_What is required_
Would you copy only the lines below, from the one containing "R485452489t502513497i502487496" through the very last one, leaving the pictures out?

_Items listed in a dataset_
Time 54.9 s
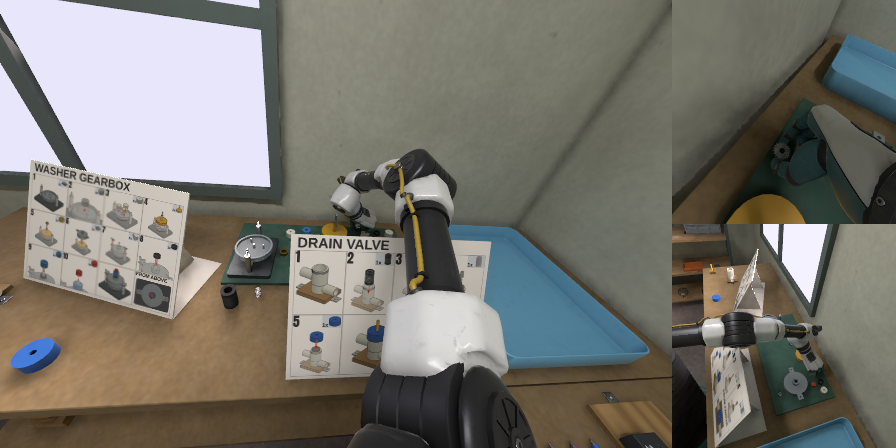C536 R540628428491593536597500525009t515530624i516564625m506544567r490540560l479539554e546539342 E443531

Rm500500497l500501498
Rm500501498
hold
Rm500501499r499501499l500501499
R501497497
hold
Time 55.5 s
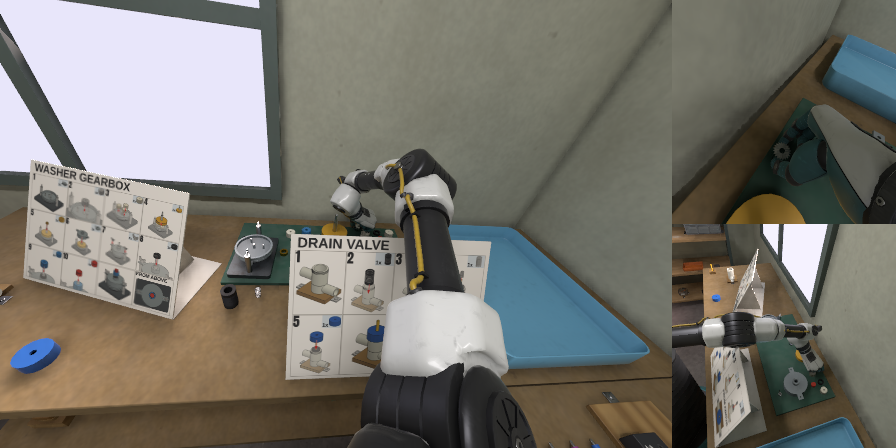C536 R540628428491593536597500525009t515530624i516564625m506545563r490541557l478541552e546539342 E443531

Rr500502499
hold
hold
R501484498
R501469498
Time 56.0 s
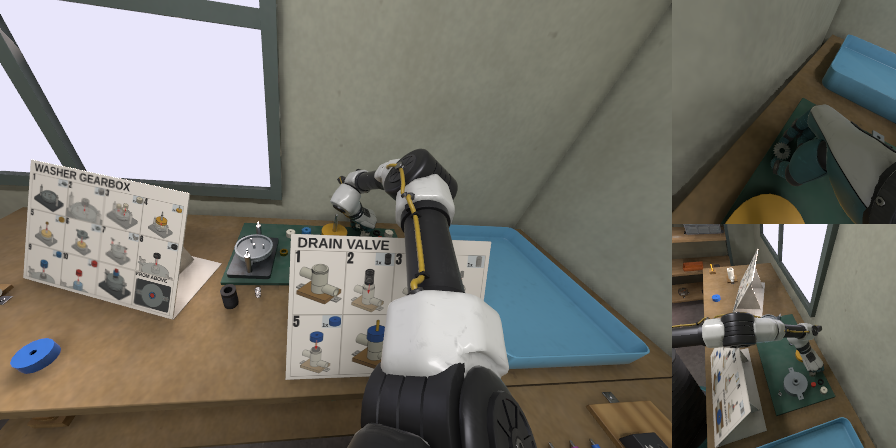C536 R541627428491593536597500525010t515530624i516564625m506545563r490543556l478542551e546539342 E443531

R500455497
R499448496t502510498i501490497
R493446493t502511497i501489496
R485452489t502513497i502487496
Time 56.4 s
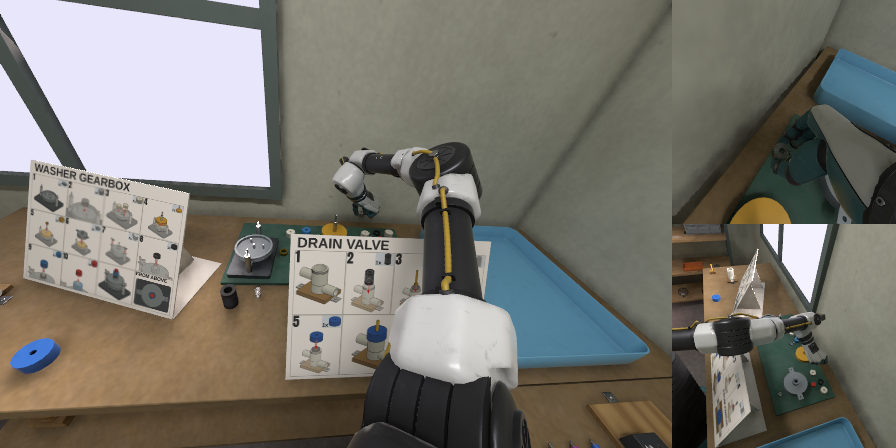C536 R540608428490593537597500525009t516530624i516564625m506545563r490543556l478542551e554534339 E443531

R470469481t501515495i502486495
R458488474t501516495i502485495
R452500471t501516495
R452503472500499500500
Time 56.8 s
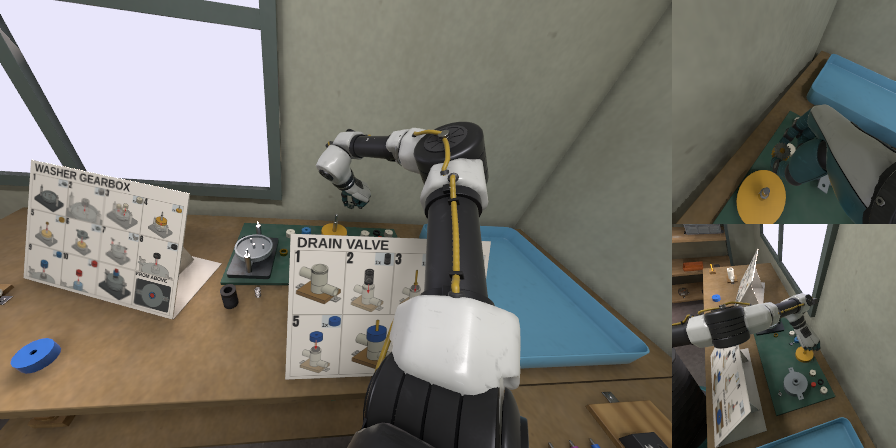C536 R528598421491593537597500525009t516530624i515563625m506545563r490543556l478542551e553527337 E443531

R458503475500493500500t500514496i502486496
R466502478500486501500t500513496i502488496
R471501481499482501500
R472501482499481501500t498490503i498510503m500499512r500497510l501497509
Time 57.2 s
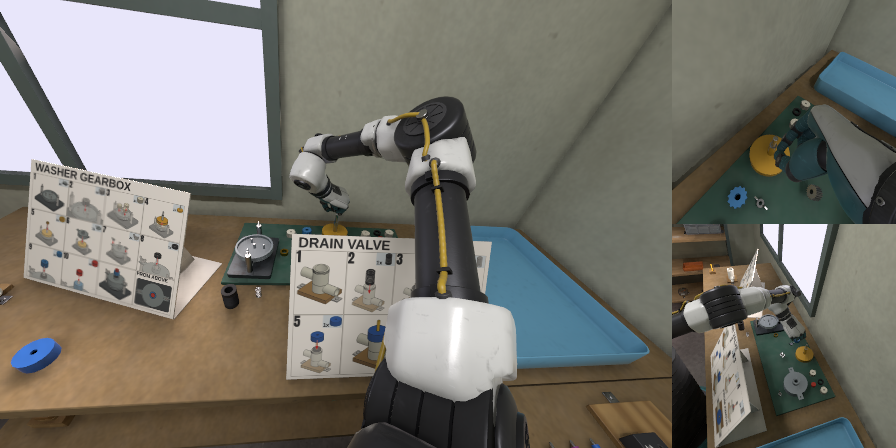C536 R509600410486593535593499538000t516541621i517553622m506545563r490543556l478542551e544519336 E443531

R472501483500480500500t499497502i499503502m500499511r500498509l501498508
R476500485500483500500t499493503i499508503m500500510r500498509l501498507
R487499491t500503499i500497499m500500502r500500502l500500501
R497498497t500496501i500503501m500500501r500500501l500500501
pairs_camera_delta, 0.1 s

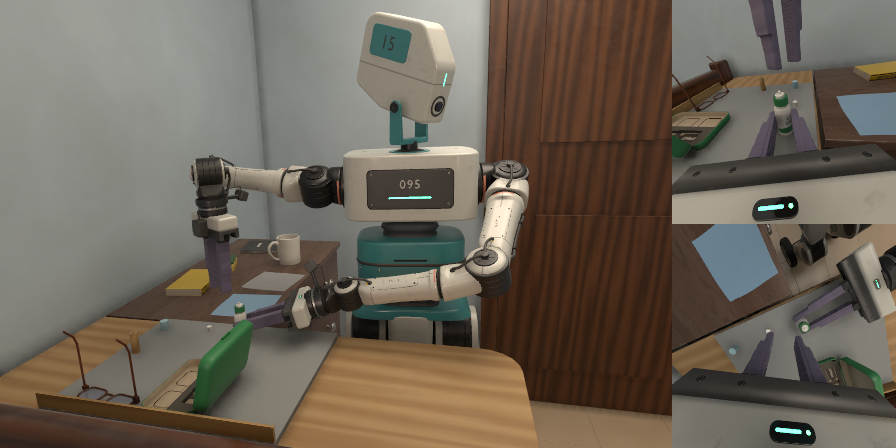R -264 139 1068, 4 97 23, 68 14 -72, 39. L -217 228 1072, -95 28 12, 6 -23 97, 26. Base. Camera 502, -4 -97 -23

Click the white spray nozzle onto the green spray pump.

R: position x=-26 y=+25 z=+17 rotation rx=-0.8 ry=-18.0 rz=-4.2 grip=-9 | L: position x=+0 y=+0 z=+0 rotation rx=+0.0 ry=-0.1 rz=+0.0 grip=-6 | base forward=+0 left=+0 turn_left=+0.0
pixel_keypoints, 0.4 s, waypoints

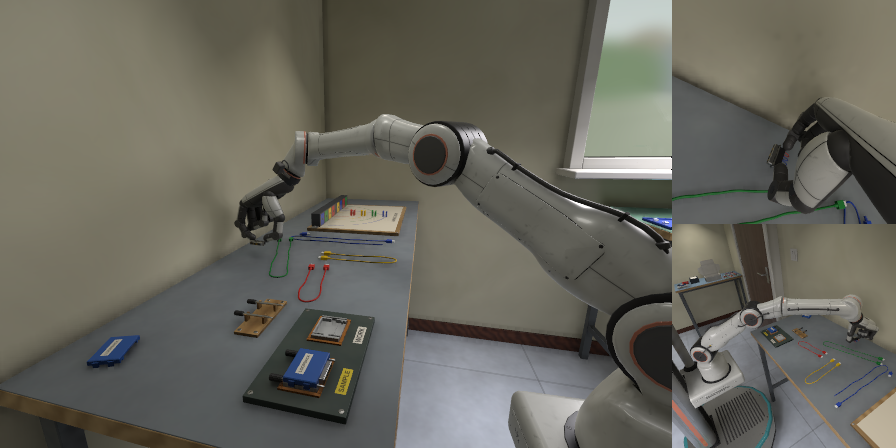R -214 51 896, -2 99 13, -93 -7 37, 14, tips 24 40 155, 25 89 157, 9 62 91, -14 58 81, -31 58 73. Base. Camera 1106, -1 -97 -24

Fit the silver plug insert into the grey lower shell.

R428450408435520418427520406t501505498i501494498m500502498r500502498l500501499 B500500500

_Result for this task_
R485452489t502513497i502487496
Time 56.4 s
C536 R540608428490593537597500525009t516530624i516564625m506545563r490543556l478542551e554534339 E443531

R470469481t501515495i502486495
R458488474t501516495i502485495
R452500471t501516495
R452503472500499500500
Time 56.8 s
C536 R528598421491593537597500525009t516530624i515563625m506545563r490543556l478542551e553527337 E443531

R458503475500493500500t500514496i502486496
R466502478500486501500t500513496i502488496
R471501481499482501500
R472501482499481501500t498490503i498510503m500499512r500497510l501497509
Time 57.2 s
C536 R509600410486593535593499538000t516541621i517553622m506545563r490543556l478542551e544519336 E443531

R472501483500480500500t499497502i499503502m500499511r500498509l501498508
R476500485500483500500t499493503i499508503m500500510r500498509l501498507
R487499491t500503499i500497499m500500502r500500502l500500501
R497498497t500496501i500503501m500500501r500500501l500500501
pairs_camera_delta, 0.1 s

R -264 139 1068, 4 97 23, 68 14 -72, 39. L -217 228 1072, -95 28 12, 6 -23 97, 26. Base. Camera 502, -4 -97 -23

Click the white spray nozzle onto the green spray pump.

R: position x=-26 y=+25 z=+17 rotation rx=-0.8 ry=-18.0 rz=-4.2 grip=-9 | L: position x=+0 y=+0 z=+0 rotation rx=+0.0 ry=-0.1 rz=+0.0 grip=-6 | base forward=+0 left=+0 turn_left=+0.0
pixel_keypoints, 0.4 s, waypoints

R -214 51 896, -2 99 13, -93 -7 37, 14, tips 24 40 155, 25 89 157, 9 62 91, -14 58 81, -31 58 73. Base. Camera 1106, -1 -97 -24

Fit the silver plug insert into the grey lower shell.

R428450408435520418427520406t501505498i501494498m500502498r500502498l500501499 B500500500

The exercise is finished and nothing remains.